Many of the UN’s anti-Israel resolutions emanate from three UN bodies created specifically to bash Israel and advance the Palestinian cause: the Committee on the Exercise of the Inalienable Rights of the Palestinian People; the Special Committee to Investigate Israeli Practices Affecting the Human Rights of the Palestinian People; and the Division for Palestinian Rights in the UN’s Department of Political Affairs. Of the 22 anti-Israel resolutions UNGA adopted last year, 11 condemned Israel using the term “occupation,” yet not one UNGA resolution has ever criticized Turkey for its 42-year occupation of one-third of Cyprus.

4. What Comes from the UN’s Bashing of Israel?

Nothing good, and much that is bad. Obsessive verbal attacks on the world’s only Jewish state has contributed to global antisemitism.
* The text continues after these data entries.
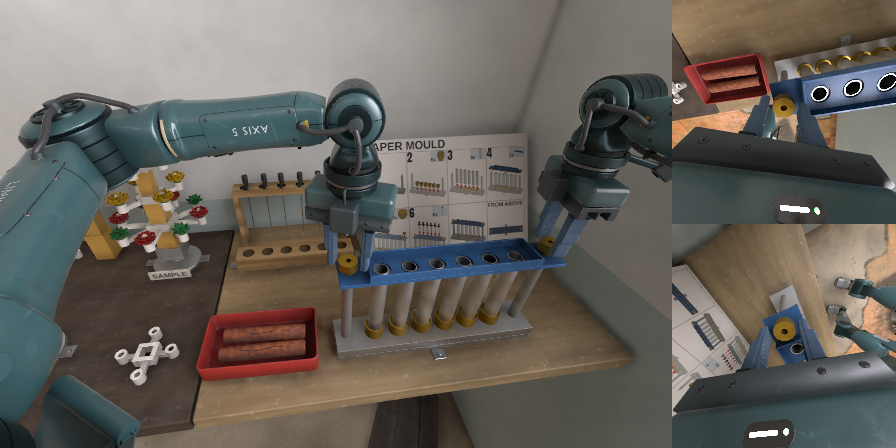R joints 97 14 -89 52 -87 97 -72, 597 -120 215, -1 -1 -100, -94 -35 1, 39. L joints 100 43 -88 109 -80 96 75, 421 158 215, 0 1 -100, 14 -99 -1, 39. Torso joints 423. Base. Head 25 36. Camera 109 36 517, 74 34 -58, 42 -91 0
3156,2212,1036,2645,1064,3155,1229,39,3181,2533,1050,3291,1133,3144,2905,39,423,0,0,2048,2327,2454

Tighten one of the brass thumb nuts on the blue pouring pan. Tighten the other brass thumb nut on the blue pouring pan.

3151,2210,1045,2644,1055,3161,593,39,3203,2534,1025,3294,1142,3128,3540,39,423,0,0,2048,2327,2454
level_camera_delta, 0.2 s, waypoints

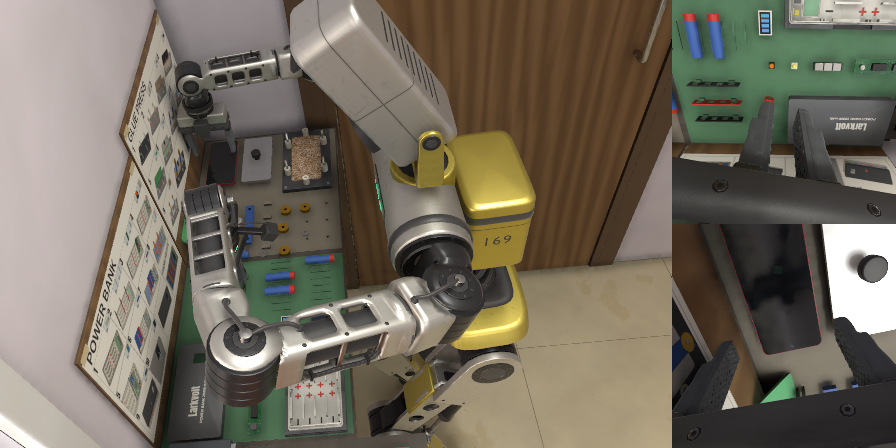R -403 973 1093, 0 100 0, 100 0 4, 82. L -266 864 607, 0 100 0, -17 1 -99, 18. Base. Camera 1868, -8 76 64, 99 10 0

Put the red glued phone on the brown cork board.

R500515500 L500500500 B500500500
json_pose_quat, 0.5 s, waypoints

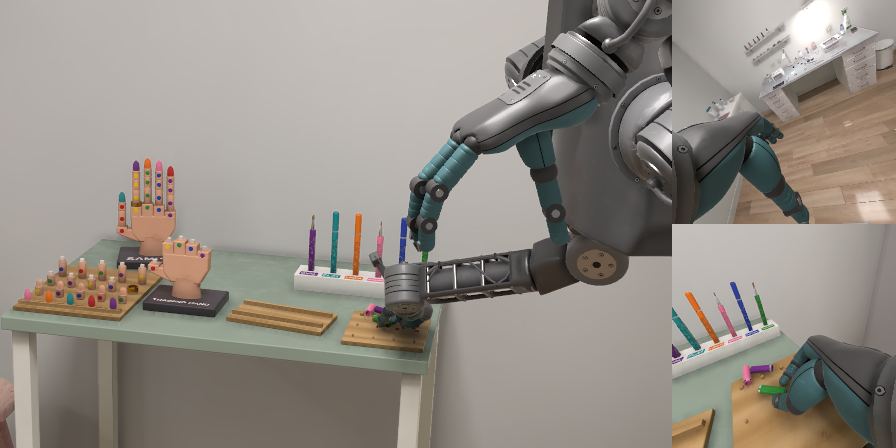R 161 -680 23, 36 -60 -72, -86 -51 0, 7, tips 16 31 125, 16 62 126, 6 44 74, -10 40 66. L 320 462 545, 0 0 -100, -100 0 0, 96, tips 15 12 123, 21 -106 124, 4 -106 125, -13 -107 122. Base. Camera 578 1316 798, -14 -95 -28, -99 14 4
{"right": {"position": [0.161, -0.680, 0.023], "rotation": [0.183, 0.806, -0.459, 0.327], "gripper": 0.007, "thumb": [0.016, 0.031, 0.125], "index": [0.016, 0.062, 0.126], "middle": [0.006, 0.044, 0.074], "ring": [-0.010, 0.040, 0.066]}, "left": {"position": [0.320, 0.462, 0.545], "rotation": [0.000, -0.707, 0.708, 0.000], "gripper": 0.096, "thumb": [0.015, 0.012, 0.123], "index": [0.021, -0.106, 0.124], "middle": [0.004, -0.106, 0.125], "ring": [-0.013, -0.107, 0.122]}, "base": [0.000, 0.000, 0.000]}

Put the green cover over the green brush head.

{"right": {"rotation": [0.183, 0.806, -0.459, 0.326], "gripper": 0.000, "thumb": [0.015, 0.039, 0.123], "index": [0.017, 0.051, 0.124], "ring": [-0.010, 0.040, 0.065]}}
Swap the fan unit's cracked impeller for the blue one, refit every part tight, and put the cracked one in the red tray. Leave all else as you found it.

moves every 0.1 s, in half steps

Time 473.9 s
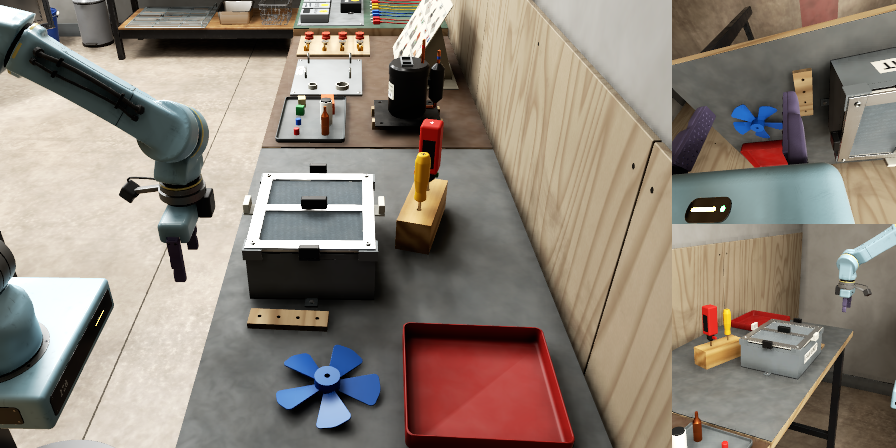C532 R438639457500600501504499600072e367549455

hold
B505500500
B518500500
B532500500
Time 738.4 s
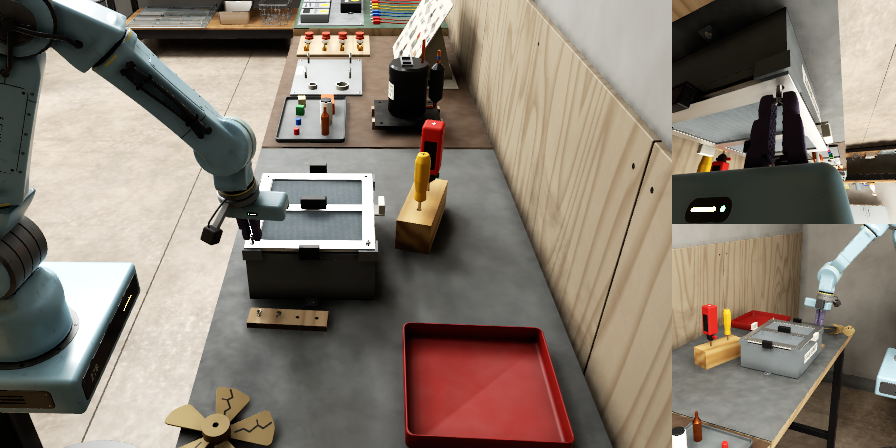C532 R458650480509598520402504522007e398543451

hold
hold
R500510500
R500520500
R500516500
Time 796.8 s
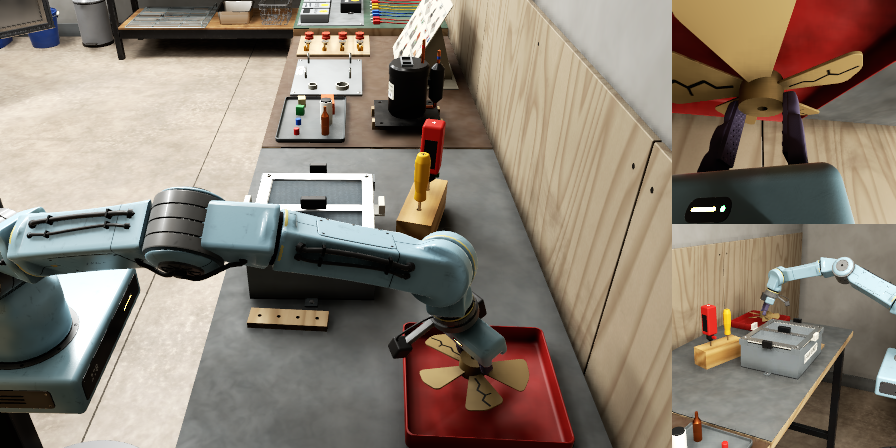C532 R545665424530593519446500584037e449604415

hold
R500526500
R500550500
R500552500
While doing nothing to bring about a peaceful solution to the Arab-Israeli conflict, it has benefited human-rights abusers by diverting attention away from their atrocities. Israel’s Middle Eastern neighbors have capitalized on this obsession. Their leaders blame Israel for the ills of their societies, with the complicity of the UN, in order to stay in power. When protests and violence first flared in Syria, for example, that nation’s ambassador to the Court of St. James declared that it could have been Israel, and not Syrian President Assad, who was behind the killing of Syrian civilians, saying “The Israelis could be behind any bad thing in the world.” Even as the Arab Spring morphed into the Arab Winter because of problems unrelated to Israel, the scapegoating of Israel continues. Another result of the UN’s anti-Israel bias is the undermining of Israeli confidence in the UN’s ability to play a constructive role in promoting peace between Israelis and Palestinians.  At the same time it emboldens Palestinians to rely on international pressure on Israel, rather than make the necessary compromises for peace.

5. What’s the Real Goal of the Annual Censure of Israel?

The real goal is the same as that of the anti-Israel BDS movement: the delegitimization of the Jewish state in the eyes of the world. In a speech on February 2016, U.S. Ambassador to the UN Samantha Power directly addressed this threat, declaring that “UN Charter guarantees ‘the equal rights of nations large and small,’ and yet we have seen member states seek to use the UN Security Council, the General Assembly, and even the most arcane UN committees in ways that cross the line from legitimate criticisms of Israel’s policies to attempts to delegitimize the state of Israel itself. The only country in the world with a standing agenda item at the Human Rights Council is not North Korea, a totalitarian state that is currently holding an estimated 100,000 people in gulags; not Syria, which has gassed its people – lots of them. It is Israel.”